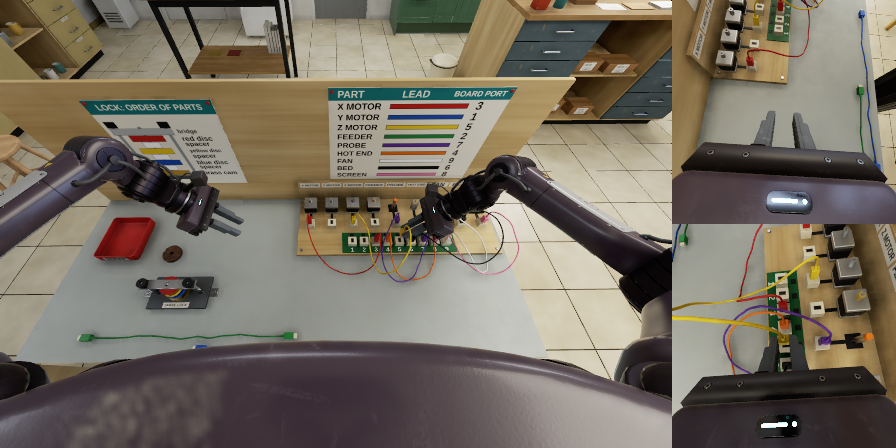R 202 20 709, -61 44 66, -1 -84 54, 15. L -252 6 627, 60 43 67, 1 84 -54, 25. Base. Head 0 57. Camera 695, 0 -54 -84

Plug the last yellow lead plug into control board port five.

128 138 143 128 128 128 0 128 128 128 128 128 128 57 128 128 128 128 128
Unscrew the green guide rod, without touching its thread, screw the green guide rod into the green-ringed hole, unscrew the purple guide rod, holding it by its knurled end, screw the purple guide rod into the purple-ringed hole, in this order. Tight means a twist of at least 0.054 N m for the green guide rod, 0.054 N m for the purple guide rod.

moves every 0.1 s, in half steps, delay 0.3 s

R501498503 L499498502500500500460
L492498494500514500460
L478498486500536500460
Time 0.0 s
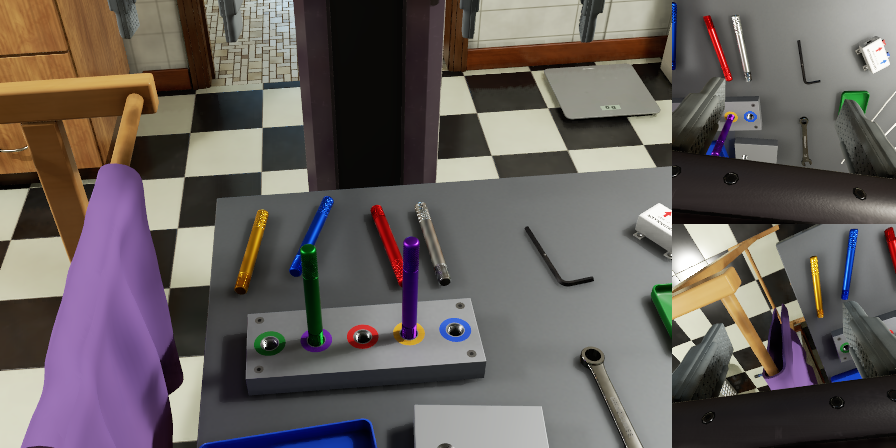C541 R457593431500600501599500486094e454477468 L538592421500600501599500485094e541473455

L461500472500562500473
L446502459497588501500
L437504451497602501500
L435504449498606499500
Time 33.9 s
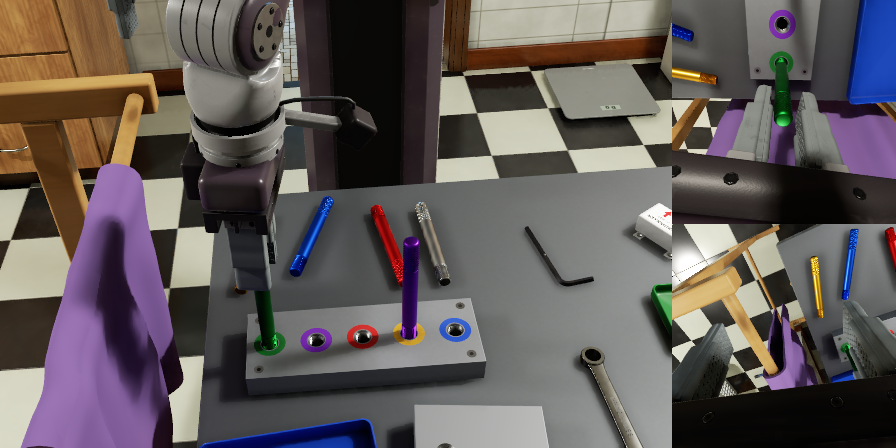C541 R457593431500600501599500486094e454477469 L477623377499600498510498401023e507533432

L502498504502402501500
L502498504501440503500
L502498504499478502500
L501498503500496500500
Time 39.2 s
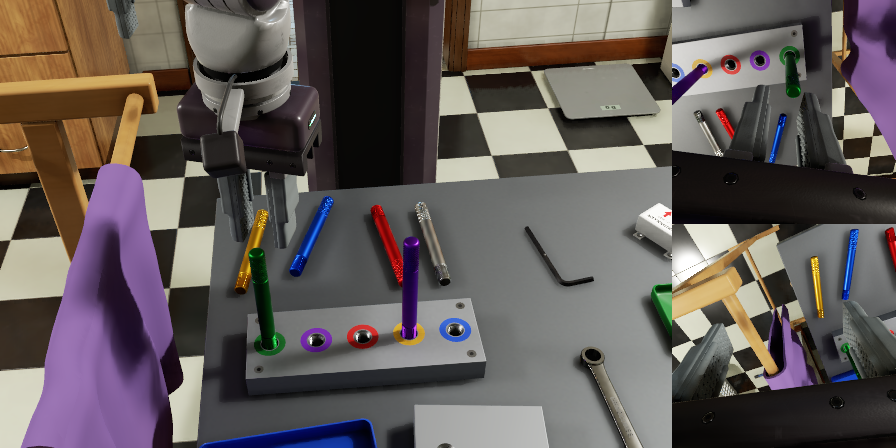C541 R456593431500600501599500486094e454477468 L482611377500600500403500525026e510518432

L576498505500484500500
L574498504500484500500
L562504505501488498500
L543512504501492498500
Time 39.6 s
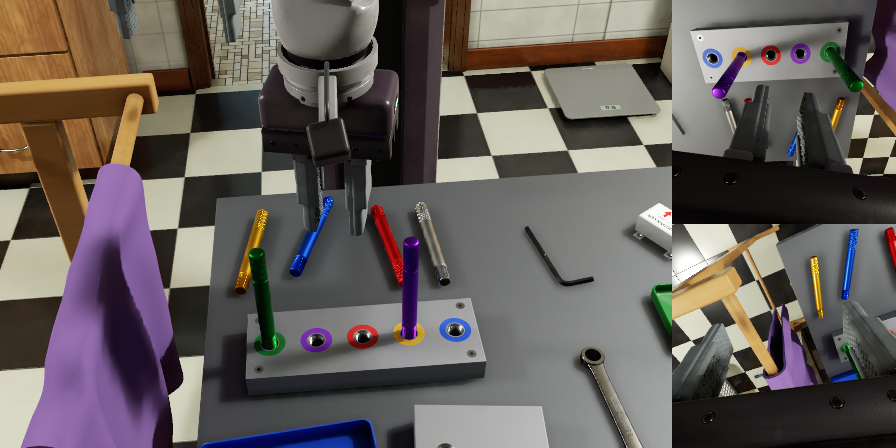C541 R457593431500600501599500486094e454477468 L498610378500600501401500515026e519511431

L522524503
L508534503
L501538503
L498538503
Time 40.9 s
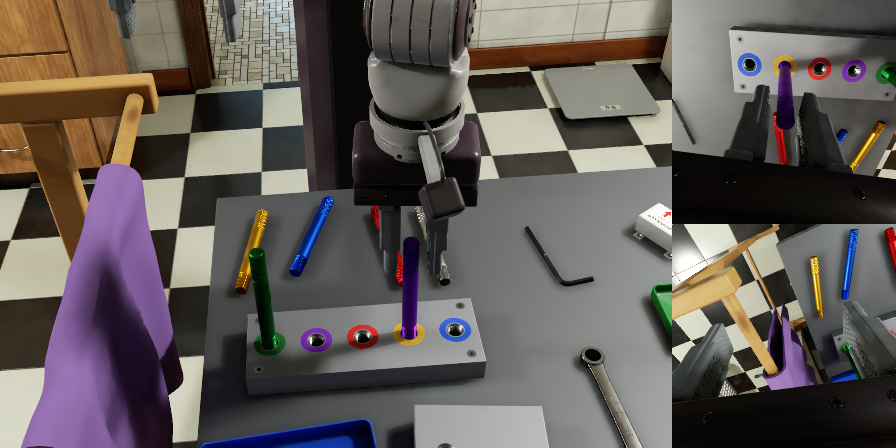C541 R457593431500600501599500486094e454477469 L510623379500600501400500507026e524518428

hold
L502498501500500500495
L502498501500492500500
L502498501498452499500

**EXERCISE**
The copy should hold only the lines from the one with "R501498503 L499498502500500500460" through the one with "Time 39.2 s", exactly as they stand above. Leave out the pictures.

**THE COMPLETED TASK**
R501498503 L499498502500500500460
L492498494500514500460
L478498486500536500460
Time 0.0 s
C541 R457593431500600501599500486094e454477468 L538592421500600501599500485094e541473455

L461500472500562500473
L446502459497588501500
L437504451497602501500
L435504449498606499500
Time 33.9 s
C541 R457593431500600501599500486094e454477469 L477623377499600498510498401023e507533432

L502498504502402501500
L502498504501440503500
L502498504499478502500
L501498503500496500500
Time 39.2 s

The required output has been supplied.